Cartel Blue announced its plans to formalize their business presence in Ft. Lauderdale, Florida and decision to locate new facilities in the Opportunity Zone of this region to support the manufacture and distribution of all of its products. The new 20,000 Sq. Ft. facility will be converted into a 3,000 light hydroponic grow operation for boutique hemp cultivation which will be used to formulate and manufacture CBD oil products, THC 0.3 THC (psychoactive compound delta-9-and delta-8-tetrahydrocannabinol) dissolute, CBD oil, edible gummies, vape pens and hemp cigar products, and will include equipped manufacturing suites, packaging and labeling equipment, and distribution center. The grow facility will also support hemp sales to wholesalers in the secondary market.

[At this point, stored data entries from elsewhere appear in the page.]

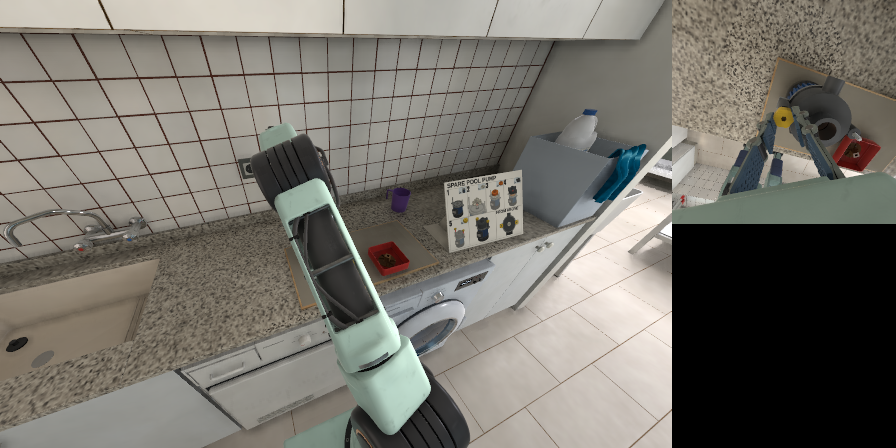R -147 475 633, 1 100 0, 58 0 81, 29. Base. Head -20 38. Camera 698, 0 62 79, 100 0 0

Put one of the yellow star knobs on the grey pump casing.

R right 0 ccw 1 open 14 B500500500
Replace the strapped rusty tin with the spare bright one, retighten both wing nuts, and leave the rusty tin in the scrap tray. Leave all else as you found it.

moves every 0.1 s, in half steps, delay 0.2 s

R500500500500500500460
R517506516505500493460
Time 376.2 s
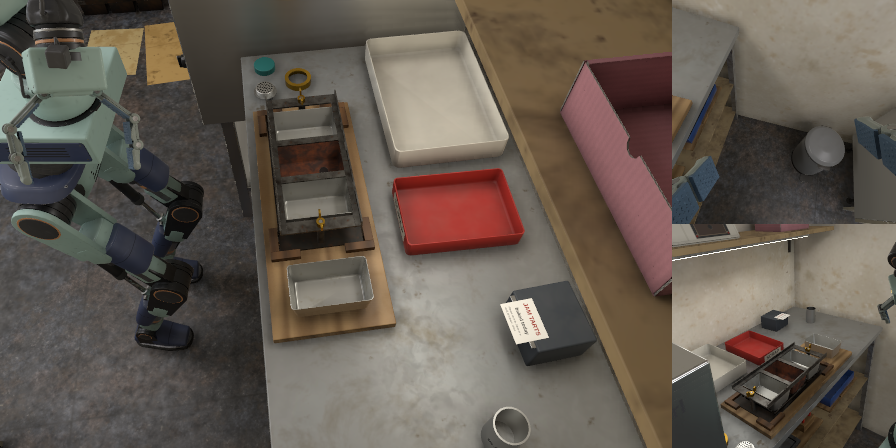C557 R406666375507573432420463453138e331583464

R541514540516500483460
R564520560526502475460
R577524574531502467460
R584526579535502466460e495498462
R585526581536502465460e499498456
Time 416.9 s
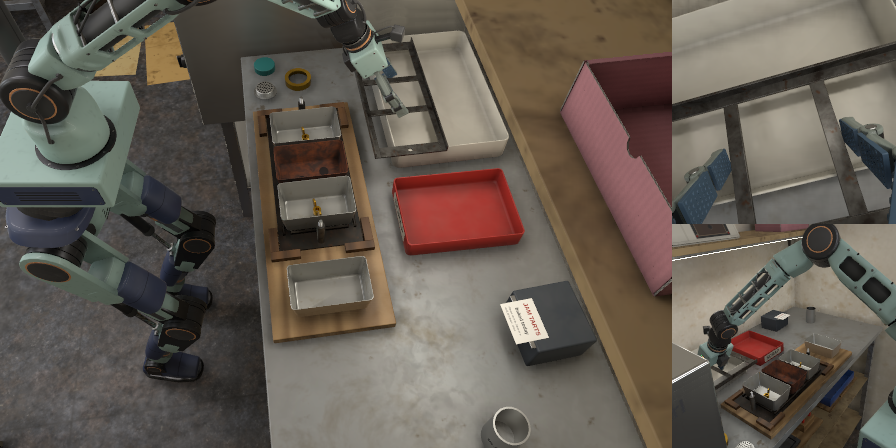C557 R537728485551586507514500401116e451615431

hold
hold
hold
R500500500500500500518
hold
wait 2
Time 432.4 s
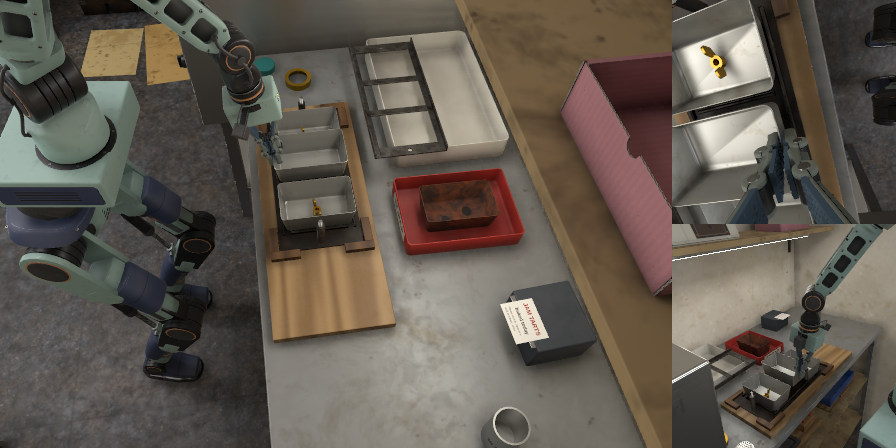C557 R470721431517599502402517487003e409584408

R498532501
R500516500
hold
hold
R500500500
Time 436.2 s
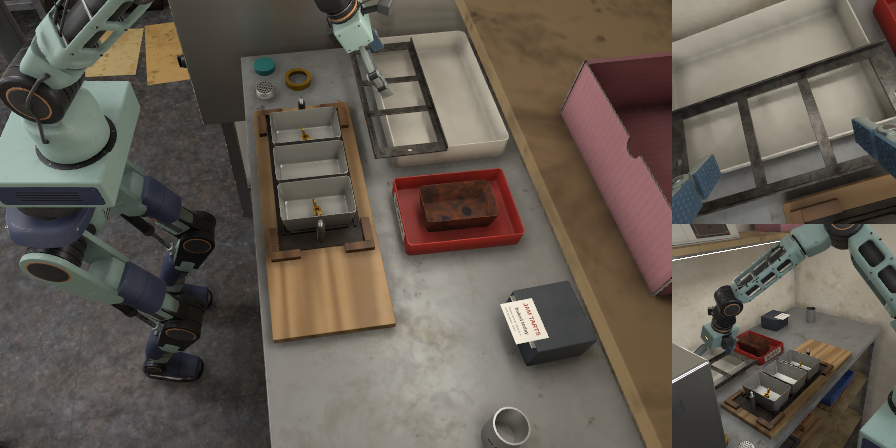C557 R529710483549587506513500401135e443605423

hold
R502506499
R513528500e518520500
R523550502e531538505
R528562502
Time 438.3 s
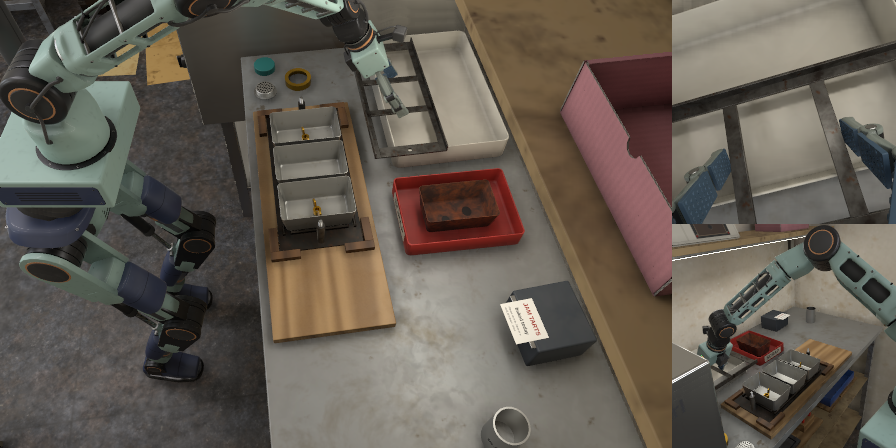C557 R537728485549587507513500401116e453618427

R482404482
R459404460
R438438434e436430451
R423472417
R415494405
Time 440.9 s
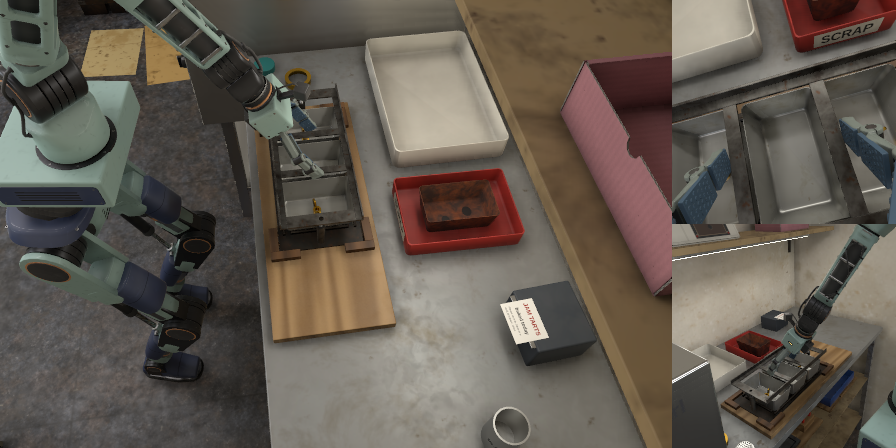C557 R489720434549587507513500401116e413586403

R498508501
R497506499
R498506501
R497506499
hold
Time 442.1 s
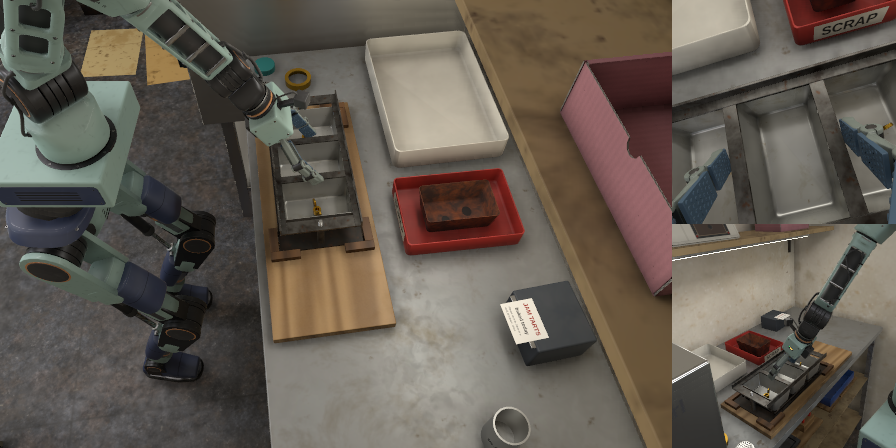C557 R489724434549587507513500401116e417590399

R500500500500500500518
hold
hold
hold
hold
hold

Cartel Blue's CEO, Philip Moreb explained that the Company's decision to expand manufacturing in the Opportunity Zone in Ft. Lauderdale for production of all of its products, was influenced by the hemp and CBD industry friendly policies in this region of Florida, reduced facility overhead costs for leased property, tax-free/pro-business policies, and close proximity to air and sea terminals to support product distribution - domestically and into the EU. Additionally, Cartel Blue's President, Phillip LaRocca, Judge retired, will oversee and manage the conversion and operations of the new facilities. The Company plans to retain a warehouse/distribution facility in Palm Springs, California which will be managed by Mr. Moreb to support West Coast U.S. distribution, that will include a showroom for retail customers.
Mr. Moreb also announced Cartel Blue is formalizing terms with distribution partners in the EU to distribute hemp cigar products to retailers in the EU. The Company expects the new facility to produce 300,000 hemp cigars per month, to supply the US and EU markets.